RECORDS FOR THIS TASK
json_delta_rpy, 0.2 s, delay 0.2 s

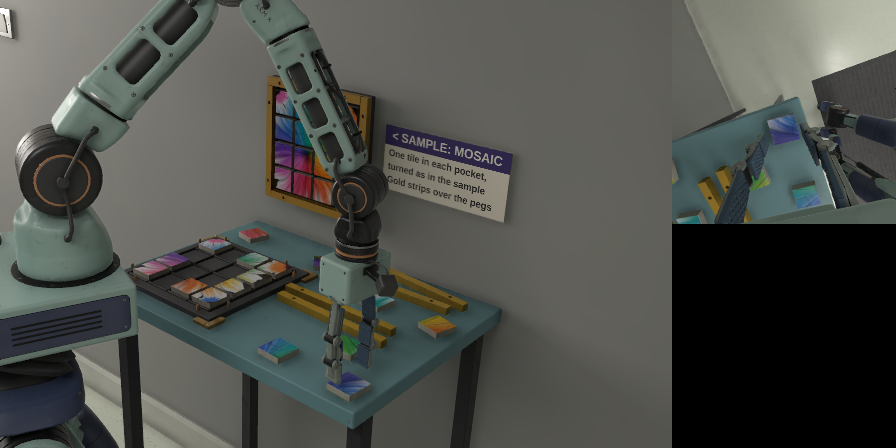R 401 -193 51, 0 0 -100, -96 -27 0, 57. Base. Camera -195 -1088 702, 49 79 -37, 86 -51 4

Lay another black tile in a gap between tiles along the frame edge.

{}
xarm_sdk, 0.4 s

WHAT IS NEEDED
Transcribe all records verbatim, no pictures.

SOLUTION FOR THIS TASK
json_delta_rpy, 0.2 s, delay 0.2 s

R 401 -193 51, 0 0 -100, -96 -27 0, 57. Base. Camera -195 -1088 702, 49 79 -37, 86 -51 4

Lay another black tile in a gap between tiles along the frame edge.

{}
xarm_sdk, 0.4 s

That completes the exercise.